At the age of fourteen, she had concluded that life for her meant renunciation, a sort of spiritual suicide…Throughout 1887 and 1888, Alice kept a collection of quotes that lay akin to her own views. It wasn't until 1889, age 41 and four years before her death, that she began her diary, finding her "voice", as it were. I am further along at age 22 than she ever was in terms of feminism and political consciousness, but I have had both education and the Internet. Despite those differences, what she has to say in regards to nervous disorders, colonialism, and melding care for one's life with moral statutes in an immoral world are of great worth to me.
It was as if she ceded her body to the “feminine” principle of frailty and submission, while cultivating with her mind a “masculine” strength and indifference to pain.

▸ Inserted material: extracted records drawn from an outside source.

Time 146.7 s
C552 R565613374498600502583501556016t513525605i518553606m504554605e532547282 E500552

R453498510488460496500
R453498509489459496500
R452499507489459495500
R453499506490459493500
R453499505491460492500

In her attitude toward her own suffering, Alice was in the process of finding a plot of moral ground on which to stand. She did have a choice about how to bear what she could not change...she wanted to learn not "forgetfulness" but rather "a certain fortitude — how to live and hold up one's head even while knowing that things were very bad. A brazen indifference...”I've heard mournful stories told of the advent of the digital age meaning the death of letter writing, the end of the paper trails scholars so love to dig through in search of the core of their dead patrons. While I am grateful to biographies such as these that do their subjects respect to the utmost, I hope for a day when the words of others are given more value when they are alive than when they are available for exhumation. Alice wished her diary to be published; let no one living today share her fate.

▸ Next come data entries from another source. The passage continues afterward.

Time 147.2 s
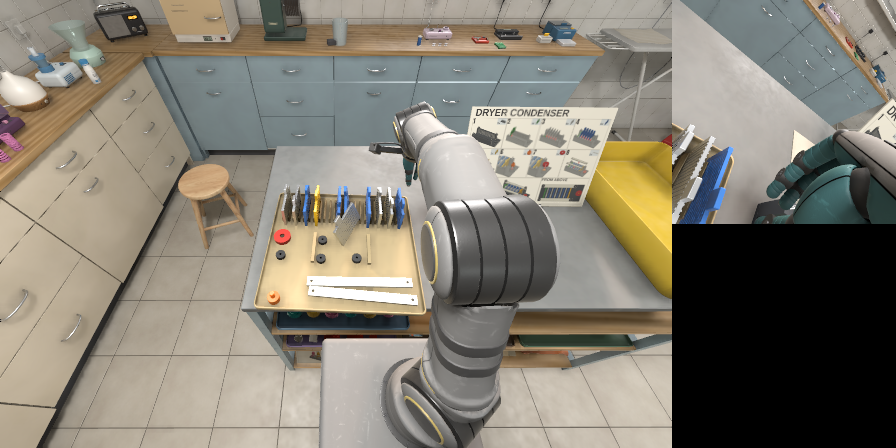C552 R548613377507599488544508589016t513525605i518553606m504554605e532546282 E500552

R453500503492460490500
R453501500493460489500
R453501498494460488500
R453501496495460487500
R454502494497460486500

“Ever since I have been ill, I have longed and longed for some palpable disease, no matter how conventionally dreadful a label it might have, but I was always driven back to stagger alone under the monstrous mass of subjective sensations, which that sympathetic being ‘the medical man’ has had no higher inspiration than to assure me I was personally responsible for.”
Finding a way to think and speak for herself was, for Alice, her life’s highest aim.
The diary made a start. In deciding to speak up at last, to articulate her life, Alice announced that private experience had inherent value, and that she had something to say about it. She was finding in the process of keeping a diary a nascent sense of self, much as William had one in determining that his first act of free will would be to believe in free will. Less assertively than William, less deliberately than Henry, Alice was taking hold of the reins at last.